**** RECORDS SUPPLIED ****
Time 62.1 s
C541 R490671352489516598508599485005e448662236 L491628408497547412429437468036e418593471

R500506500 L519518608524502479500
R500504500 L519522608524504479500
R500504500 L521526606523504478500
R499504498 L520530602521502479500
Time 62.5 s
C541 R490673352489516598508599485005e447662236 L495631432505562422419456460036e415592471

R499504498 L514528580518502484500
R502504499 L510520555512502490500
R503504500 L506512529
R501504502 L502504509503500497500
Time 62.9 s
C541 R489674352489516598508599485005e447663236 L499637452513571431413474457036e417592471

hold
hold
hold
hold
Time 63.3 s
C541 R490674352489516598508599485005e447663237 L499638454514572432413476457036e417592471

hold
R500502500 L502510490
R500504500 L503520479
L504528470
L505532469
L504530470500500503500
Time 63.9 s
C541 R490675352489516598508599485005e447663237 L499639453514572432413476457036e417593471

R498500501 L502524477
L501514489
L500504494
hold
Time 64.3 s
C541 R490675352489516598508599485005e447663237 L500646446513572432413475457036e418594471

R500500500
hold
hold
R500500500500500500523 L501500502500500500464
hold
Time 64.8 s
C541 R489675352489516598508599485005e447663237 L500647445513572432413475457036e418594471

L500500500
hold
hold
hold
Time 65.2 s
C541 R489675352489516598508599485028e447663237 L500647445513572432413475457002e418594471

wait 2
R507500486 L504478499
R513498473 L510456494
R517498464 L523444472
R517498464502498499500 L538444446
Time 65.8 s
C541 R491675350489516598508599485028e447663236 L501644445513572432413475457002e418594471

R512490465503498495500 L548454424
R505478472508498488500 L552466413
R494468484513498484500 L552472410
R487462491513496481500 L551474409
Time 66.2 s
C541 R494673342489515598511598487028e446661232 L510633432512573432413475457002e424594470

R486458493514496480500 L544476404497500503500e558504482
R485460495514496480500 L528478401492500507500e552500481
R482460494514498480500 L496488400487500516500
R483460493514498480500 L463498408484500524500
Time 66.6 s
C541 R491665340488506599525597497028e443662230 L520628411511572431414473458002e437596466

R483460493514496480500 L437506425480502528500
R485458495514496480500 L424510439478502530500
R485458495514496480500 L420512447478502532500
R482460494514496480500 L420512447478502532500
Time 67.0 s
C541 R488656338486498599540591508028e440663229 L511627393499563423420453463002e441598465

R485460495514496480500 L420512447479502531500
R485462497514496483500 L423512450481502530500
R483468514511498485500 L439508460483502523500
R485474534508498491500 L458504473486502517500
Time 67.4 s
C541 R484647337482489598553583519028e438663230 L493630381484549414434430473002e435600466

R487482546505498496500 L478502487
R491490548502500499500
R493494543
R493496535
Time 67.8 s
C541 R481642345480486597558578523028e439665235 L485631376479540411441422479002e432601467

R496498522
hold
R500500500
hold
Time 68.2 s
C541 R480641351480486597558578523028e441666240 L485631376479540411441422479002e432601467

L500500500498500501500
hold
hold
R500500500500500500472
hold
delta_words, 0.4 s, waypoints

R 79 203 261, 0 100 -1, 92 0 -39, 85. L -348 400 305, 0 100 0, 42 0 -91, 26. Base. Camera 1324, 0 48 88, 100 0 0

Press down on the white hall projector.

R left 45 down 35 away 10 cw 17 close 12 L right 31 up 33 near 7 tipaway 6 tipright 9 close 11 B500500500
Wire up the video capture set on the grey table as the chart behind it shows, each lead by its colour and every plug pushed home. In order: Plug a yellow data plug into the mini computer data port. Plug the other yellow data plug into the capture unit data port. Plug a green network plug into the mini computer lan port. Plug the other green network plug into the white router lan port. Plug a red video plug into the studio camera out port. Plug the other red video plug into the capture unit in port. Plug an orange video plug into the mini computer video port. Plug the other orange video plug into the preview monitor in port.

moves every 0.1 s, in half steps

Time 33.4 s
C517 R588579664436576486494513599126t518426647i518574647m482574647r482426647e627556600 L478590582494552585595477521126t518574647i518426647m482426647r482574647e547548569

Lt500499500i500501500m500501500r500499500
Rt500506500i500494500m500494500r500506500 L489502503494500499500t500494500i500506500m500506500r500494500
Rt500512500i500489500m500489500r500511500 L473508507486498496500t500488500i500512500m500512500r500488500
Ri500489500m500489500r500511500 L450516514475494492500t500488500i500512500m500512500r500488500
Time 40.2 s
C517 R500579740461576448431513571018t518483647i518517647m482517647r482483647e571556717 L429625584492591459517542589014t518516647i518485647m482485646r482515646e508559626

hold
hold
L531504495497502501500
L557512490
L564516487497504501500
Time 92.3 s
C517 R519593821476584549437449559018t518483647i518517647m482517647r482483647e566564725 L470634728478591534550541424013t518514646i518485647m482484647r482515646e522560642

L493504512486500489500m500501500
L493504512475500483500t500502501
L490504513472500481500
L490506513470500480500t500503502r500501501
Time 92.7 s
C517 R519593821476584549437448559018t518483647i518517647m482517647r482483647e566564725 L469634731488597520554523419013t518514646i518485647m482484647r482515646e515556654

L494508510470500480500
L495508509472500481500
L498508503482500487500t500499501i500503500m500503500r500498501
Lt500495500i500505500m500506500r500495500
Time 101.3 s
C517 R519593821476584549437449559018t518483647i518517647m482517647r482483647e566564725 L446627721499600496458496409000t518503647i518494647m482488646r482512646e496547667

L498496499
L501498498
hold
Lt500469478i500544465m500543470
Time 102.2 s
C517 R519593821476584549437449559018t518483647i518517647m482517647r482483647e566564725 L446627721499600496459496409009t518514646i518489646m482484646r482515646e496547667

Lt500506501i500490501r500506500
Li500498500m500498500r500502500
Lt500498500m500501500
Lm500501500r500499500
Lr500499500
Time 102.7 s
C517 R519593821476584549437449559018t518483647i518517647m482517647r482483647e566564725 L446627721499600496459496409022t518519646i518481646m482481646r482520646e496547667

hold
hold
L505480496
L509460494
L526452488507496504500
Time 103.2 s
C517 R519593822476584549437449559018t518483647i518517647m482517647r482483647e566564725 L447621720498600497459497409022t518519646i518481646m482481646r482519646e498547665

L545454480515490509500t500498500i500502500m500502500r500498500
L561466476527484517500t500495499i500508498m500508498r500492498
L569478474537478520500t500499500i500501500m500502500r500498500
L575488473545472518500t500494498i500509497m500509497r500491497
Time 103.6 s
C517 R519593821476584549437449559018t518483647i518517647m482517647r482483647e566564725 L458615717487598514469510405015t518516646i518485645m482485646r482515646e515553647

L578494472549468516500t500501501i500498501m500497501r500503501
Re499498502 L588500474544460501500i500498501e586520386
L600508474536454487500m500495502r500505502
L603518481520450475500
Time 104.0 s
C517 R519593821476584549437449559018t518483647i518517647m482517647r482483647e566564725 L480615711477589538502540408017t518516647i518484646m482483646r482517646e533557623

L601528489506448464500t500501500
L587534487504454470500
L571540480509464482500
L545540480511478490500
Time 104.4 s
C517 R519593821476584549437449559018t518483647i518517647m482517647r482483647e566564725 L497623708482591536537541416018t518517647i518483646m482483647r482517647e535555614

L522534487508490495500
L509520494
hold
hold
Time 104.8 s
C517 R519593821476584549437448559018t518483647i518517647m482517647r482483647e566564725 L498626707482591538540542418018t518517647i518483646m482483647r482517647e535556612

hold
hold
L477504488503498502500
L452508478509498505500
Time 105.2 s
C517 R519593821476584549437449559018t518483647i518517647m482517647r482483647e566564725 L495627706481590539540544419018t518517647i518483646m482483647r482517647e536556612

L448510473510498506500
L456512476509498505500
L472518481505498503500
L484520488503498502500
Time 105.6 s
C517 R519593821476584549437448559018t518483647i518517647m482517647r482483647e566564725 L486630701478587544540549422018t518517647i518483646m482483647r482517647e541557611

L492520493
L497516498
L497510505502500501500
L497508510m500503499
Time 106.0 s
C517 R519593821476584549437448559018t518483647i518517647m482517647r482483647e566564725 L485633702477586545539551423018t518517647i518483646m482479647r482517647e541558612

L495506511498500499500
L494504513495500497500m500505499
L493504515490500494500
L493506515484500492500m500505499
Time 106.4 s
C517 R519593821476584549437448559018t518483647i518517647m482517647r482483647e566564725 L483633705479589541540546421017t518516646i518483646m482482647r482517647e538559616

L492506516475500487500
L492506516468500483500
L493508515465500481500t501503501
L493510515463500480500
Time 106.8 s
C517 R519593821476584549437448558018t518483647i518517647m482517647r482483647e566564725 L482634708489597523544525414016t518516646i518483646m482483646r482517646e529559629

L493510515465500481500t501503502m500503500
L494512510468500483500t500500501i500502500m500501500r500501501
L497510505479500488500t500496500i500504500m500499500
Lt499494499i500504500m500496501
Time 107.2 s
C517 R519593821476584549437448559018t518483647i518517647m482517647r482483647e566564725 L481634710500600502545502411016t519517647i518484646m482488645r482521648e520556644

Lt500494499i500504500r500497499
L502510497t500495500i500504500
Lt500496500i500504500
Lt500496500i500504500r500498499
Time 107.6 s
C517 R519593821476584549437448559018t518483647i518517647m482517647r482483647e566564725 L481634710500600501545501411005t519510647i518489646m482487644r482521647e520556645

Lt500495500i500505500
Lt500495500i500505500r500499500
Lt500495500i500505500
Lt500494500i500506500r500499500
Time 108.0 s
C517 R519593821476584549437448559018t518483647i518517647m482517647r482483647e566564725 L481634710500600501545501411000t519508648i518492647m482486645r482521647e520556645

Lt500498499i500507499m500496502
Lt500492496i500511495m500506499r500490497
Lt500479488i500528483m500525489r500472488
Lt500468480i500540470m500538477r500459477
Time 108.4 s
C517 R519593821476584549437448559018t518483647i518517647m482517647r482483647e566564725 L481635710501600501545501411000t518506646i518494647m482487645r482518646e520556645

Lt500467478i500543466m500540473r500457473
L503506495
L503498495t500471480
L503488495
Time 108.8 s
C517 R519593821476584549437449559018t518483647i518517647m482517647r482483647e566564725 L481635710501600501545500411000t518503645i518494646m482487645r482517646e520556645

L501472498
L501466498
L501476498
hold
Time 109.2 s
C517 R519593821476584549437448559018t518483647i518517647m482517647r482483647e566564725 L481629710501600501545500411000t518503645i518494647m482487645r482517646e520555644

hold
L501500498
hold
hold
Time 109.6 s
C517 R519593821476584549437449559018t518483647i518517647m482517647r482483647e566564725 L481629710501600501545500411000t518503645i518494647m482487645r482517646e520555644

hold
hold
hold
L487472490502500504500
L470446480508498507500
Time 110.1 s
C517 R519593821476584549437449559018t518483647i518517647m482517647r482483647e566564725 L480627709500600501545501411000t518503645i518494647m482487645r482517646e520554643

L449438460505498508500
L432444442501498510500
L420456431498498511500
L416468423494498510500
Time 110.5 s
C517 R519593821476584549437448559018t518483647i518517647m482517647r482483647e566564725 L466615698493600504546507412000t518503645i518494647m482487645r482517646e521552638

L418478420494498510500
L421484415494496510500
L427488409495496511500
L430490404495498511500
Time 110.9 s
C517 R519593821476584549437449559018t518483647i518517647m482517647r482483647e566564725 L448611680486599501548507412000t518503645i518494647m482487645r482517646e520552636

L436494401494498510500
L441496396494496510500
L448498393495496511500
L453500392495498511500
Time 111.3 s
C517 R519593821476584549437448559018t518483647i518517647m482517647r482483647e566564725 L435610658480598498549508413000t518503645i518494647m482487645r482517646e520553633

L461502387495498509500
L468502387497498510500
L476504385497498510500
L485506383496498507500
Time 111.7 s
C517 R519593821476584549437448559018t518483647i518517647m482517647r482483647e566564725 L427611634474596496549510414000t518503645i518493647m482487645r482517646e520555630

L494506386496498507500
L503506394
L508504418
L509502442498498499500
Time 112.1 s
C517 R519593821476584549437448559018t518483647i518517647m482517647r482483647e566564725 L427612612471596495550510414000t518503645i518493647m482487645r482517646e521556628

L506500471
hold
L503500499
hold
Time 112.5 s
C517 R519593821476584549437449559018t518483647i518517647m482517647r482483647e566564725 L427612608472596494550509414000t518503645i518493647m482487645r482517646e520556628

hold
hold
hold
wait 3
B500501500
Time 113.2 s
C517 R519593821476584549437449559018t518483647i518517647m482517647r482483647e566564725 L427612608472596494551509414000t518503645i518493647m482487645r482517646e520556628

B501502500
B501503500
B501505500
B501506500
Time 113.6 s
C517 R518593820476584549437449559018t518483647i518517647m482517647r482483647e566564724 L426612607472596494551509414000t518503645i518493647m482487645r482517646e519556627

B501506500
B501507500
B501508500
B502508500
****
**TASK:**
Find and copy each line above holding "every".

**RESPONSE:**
Wire up the video capture set on the grey table as the chart behind it shows, each lead by its colour and every plug pushed home. In order: Plug a yellow data plug into the mini computer data port. Plug the other yellow data plug into the capture unit data port. Plug a green network plug into the mini computer lan port. Plug the other green network plug into the white router lan port. Plug a red video plug into the studio camera out port. Plug the other red video plug into the capture unit in port. Plug an orange video plug into the mini computer video port. Plug the other orange video plug into the preview monitor in port.
moves every 0.1 s, in half steps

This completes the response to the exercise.